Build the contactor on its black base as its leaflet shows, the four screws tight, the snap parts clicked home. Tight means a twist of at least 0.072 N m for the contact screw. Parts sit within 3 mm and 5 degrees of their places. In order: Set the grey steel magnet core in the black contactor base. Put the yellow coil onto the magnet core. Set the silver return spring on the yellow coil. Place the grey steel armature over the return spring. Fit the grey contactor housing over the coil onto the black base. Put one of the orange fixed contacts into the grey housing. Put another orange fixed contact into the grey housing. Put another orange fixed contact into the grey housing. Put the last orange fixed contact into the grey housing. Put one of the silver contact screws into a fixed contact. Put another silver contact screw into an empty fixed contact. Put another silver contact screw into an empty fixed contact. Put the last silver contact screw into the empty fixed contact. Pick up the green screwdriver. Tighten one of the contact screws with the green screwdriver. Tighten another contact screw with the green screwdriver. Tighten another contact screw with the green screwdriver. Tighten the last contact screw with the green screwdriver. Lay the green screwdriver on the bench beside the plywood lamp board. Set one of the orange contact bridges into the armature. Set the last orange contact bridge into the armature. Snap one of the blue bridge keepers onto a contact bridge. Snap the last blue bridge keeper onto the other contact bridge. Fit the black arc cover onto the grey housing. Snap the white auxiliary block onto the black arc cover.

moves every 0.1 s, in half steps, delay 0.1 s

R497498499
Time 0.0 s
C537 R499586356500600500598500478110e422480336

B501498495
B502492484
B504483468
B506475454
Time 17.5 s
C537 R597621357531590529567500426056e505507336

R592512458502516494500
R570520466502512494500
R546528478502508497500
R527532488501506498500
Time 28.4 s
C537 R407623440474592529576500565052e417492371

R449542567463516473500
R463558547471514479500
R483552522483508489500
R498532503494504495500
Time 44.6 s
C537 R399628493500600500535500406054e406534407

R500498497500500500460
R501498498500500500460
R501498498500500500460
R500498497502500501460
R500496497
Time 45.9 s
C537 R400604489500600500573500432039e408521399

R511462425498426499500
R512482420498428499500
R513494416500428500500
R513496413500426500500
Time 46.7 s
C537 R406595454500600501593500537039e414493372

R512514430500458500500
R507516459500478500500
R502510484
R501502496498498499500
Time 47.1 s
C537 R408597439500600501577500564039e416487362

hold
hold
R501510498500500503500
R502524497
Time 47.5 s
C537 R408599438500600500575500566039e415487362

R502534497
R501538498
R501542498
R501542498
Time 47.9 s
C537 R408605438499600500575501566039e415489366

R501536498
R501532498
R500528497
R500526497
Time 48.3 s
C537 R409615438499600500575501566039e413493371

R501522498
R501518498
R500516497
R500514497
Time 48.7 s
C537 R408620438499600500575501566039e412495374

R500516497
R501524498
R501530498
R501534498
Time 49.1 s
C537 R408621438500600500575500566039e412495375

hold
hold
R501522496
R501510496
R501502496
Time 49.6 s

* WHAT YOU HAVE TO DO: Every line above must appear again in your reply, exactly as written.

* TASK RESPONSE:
Build the contactor on its black base as its leaflet shows, the four screws tight, the snap parts clicked home. Tight means a twist of at least 0.072 N m for the contact screw. Parts sit within 3 mm and 5 degrees of their places. In order: Set the grey steel magnet core in the black contactor base. Put the yellow coil onto the magnet core. Set the silver return spring on the yellow coil. Place the grey steel armature over the return spring. Fit the grey contactor housing over the coil onto the black base. Put one of the orange fixed contacts into the grey housing. Put another orange fixed contact into the grey housing. Put another orange fixed contact into the grey housing. Put the last orange fixed contact into the grey housing. Put one of the silver contact screws into a fixed contact. Put another silver contact screw into an empty fixed contact. Put another silver contact screw into an empty fixed contact. Put the last silver contact screw into the empty fixed contact. Pick up the green screwdriver. Tighten one of the contact screws with the green screwdriver. Tighten another contact screw with the green screwdriver. Tighten another contact screw with the green screwdriver. Tighten the last contact screw with the green screwdriver. Lay the green screwdriver on the bench beside the plywood lamp board. Set one of the orange contact bridges into the armature. Set the last orange contact bridge into the armature. Snap one of the blue bridge keepers onto a contact bridge. Snap the last blue bridge keeper onto the other contact bridge. Fit the black arc cover onto the grey housing. Snap the white auxiliary block onto the black arc cover.

moves every 0.1 s, in half steps, delay 0.1 s

R497498499
Time 0.0 s
C537 R499586356500600500598500478110e422480336

B501498495
B502492484
B504483468
B506475454
Time 17.5 s
C537 R597621357531590529567500426056e505507336

R592512458502516494500
R570520466502512494500
R546528478502508497500
R527532488501506498500
Time 28.4 s
C537 R407623440474592529576500565052e417492371

R449542567463516473500
R463558547471514479500
R483552522483508489500
R498532503494504495500
Time 44.6 s
C537 R399628493500600500535500406054e406534407

R500498497500500500460
R501498498500500500460
R501498498500500500460
R500498497502500501460
R500496497
Time 45.9 s
C537 R400604489500600500573500432039e408521399

R511462425498426499500
R512482420498428499500
R513494416500428500500
R513496413500426500500
Time 46.7 s
C537 R406595454500600501593500537039e414493372

R512514430500458500500
R507516459500478500500
R502510484
R501502496498498499500
Time 47.1 s
C537 R408597439500600501577500564039e416487362

hold
hold
R501510498500500503500
R502524497
Time 47.5 s
C537 R408599438500600500575500566039e415487362

R502534497
R501538498
R501542498
R501542498
Time 47.9 s
C537 R408605438499600500575501566039e415489366

R501536498
R501532498
R500528497
R500526497
Time 48.3 s
C537 R409615438499600500575501566039e413493371

R501522498
R501518498
R500516497
R500514497
Time 48.7 s
C537 R408620438499600500575501566039e412495374

R500516497
R501524498
R501530498
R501534498
Time 49.1 s
C537 R408621438500600500575500566039e412495375

hold
hold
R501522496
R501510496
R501502496
Time 49.6 s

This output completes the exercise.